I could see immediately the place was hit. Glass everywhere, the guard slumped unconscious, a row of monitors an inch from his head. The cable to a hard drive dangling. Standard system … record the garage for twelve-hour rotations on a terabyte hard drive. Wipe it, start again.
“Took the hard drive,” Mary said nodding at the lead.
I crouched down beside the guard and lifted his head gently. He stirred, pulled back and went for his gun. That had gone too.
“Whoa buddy!” Mary exclaimed, palms up.
The guy recognized me. “Mr. Gisto.” He ran a hand over his forehead. “Holy shit …”
“Easy, pal.” I placed a hand on his shoulder. “Remember anything?”
He sighed. “Couple a guys in hoodies. It all happened so bloody quick …”

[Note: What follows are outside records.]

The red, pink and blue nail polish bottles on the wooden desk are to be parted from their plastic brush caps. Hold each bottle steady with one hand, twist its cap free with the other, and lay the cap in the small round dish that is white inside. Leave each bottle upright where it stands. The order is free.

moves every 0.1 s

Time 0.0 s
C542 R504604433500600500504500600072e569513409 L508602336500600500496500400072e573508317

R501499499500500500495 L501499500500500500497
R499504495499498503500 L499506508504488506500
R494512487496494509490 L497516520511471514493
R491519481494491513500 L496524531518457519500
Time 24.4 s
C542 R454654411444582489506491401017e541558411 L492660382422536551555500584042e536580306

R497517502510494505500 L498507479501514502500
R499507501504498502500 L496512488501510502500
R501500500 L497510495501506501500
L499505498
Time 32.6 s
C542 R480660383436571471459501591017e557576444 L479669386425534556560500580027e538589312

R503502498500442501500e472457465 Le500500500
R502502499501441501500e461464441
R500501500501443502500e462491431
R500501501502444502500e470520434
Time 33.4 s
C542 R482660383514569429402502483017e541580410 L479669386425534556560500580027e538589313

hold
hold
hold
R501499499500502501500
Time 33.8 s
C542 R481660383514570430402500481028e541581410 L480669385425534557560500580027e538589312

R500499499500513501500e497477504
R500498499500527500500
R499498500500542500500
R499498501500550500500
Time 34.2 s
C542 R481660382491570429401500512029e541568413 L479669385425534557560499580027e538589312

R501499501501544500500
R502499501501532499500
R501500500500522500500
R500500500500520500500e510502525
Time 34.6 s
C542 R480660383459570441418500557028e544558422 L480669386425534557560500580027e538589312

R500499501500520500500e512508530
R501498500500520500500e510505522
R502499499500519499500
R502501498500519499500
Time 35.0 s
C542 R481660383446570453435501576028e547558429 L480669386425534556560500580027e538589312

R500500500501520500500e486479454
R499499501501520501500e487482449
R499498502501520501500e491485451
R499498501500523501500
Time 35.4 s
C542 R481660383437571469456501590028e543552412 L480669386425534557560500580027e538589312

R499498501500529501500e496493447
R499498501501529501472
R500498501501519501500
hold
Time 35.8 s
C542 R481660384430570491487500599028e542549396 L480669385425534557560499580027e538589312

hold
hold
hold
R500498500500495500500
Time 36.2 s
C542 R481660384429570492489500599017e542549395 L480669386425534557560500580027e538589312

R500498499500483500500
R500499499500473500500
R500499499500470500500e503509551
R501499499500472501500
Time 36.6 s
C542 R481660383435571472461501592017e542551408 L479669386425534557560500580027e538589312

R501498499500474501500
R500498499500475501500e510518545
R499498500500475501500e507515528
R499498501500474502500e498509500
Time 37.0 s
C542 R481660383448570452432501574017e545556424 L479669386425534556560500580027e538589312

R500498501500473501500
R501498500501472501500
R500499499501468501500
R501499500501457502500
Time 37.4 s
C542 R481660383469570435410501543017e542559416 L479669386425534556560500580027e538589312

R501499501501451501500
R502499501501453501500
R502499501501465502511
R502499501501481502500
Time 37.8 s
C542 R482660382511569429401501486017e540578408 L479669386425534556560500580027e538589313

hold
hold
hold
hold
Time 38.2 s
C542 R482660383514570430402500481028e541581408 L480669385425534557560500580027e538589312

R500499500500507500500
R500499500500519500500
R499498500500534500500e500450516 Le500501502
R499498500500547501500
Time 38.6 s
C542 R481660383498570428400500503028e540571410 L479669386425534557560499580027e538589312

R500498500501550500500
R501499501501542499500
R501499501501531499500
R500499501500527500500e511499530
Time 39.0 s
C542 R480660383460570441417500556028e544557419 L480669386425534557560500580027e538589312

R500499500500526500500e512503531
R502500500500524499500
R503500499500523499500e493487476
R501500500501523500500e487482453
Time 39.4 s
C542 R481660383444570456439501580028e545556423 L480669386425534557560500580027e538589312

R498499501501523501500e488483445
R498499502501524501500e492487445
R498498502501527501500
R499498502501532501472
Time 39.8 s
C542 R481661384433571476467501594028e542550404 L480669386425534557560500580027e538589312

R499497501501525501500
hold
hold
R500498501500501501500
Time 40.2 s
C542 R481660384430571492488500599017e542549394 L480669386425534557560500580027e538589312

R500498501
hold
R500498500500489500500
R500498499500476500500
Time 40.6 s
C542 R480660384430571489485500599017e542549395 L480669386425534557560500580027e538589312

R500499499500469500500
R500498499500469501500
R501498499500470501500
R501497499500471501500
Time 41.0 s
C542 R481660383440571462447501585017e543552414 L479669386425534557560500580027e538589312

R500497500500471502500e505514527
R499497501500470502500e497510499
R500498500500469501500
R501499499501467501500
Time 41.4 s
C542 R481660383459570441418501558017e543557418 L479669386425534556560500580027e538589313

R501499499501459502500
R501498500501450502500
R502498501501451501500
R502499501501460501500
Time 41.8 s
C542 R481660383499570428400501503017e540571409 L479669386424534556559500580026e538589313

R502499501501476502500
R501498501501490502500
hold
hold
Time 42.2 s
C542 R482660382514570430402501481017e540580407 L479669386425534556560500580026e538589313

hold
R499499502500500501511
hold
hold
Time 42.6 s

“Alright,” I said, turning to Mary. There was a sudden movement beyond the booth window. A cop in a power stance, finger poised to the trigger.
A second later Deputy Commissioner Thorogood appeared in the doorway, touched the officer’s arm. “Put it down, constable.”
It was then I saw the third guy, standing next to Thorogood. Middle build, five-ten, hard, lived-in face. I recognized him immediately and felt a jolt of painful memories. Covered it well. I knew he instantly recognized me, but he pretended he hadn’t. The devious son of a bitch.